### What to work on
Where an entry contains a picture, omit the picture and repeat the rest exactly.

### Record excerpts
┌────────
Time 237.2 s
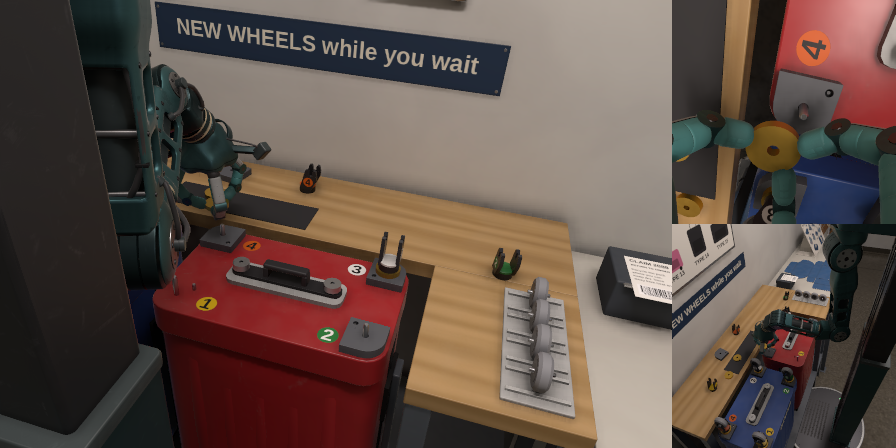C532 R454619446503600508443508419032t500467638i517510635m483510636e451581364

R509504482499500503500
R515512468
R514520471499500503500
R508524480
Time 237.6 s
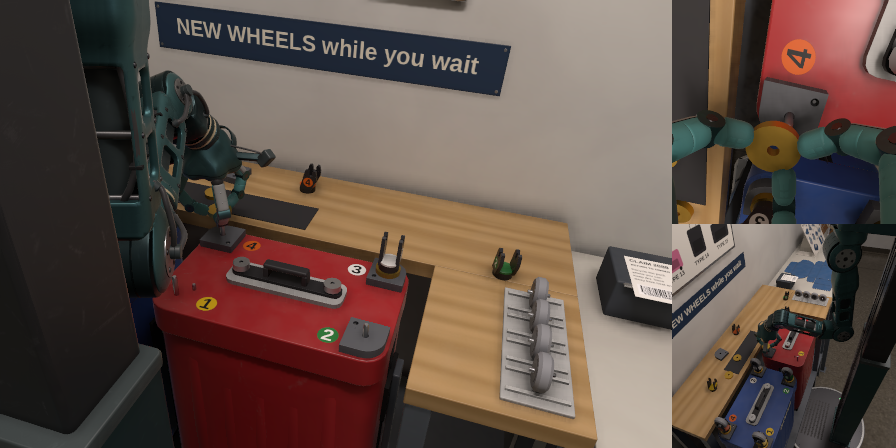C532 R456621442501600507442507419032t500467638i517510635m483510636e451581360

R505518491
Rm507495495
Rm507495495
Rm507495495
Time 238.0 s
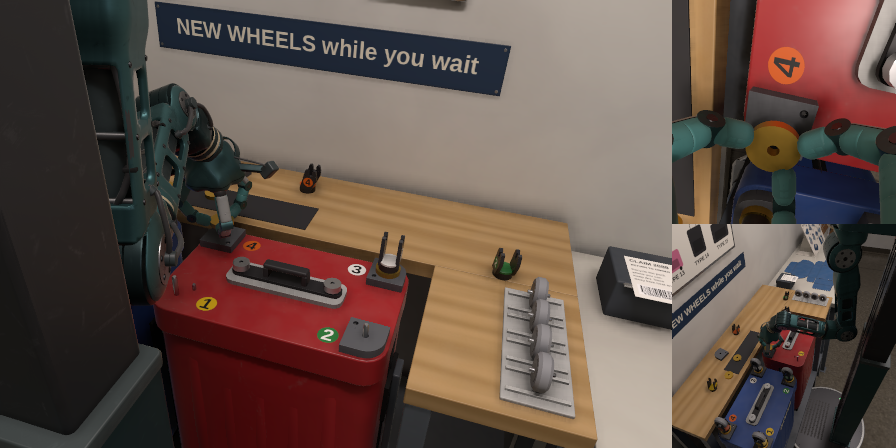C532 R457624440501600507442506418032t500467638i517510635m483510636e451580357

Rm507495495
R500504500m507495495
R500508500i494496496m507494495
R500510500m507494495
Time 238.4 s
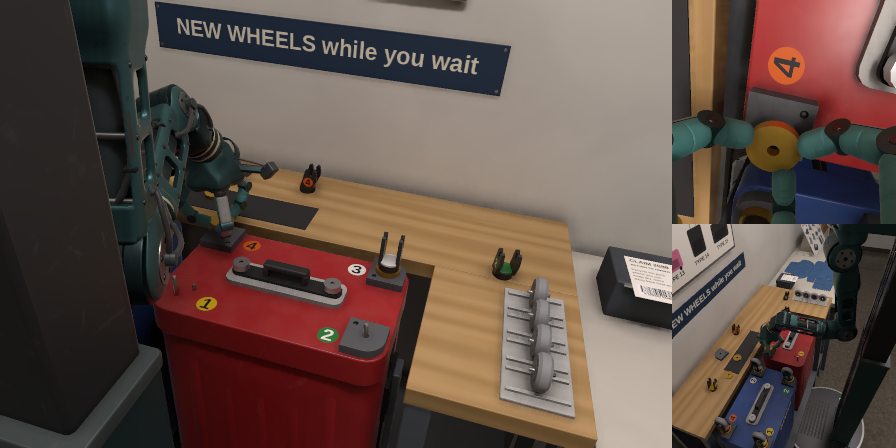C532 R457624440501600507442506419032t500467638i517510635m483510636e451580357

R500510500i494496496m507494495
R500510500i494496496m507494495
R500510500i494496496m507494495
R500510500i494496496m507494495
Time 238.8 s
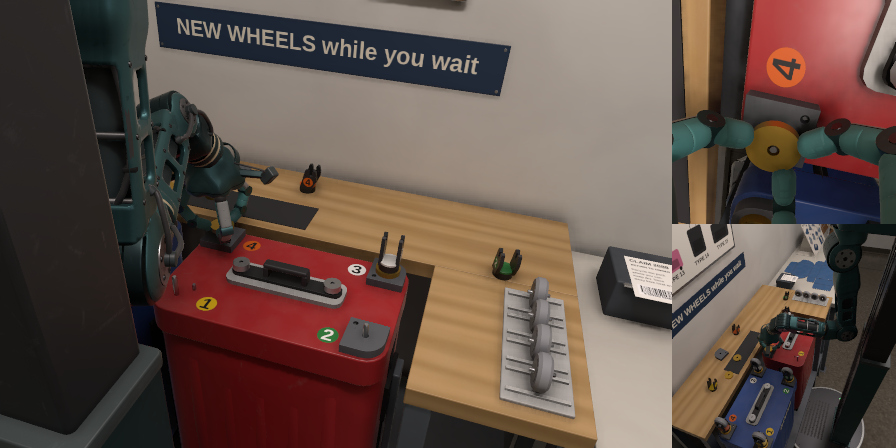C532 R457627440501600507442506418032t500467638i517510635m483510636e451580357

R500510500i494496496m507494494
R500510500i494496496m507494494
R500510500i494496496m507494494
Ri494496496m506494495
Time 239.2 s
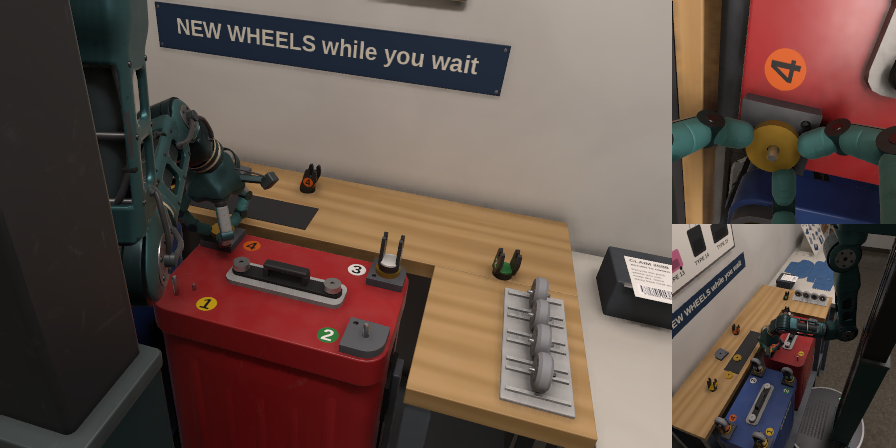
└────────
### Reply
Time 237.2 s
C532 R454619446503600508443508419032t500467638i517510635m483510636e451581364

R509504482499500503500
R515512468
R514520471499500503500
R508524480
Time 237.6 s
C532 R456621442501600507442507419032t500467638i517510635m483510636e451581360

R505518491
Rm507495495
Rm507495495
Rm507495495
Time 238.0 s
C532 R457624440501600507442506418032t500467638i517510635m483510636e451580357

Rm507495495
R500504500m507495495
R500508500i494496496m507494495
R500510500m507494495
Time 238.4 s
C532 R457624440501600507442506419032t500467638i517510635m483510636e451580357

R500510500i494496496m507494495
R500510500i494496496m507494495
R500510500i494496496m507494495
R500510500i494496496m507494495
Time 238.8 s
C532 R457627440501600507442506418032t500467638i517510635m483510636e451580357

R500510500i494496496m507494494
R500510500i494496496m507494494
R500510500i494496496m507494494
Ri494496496m506494495
Time 239.2 s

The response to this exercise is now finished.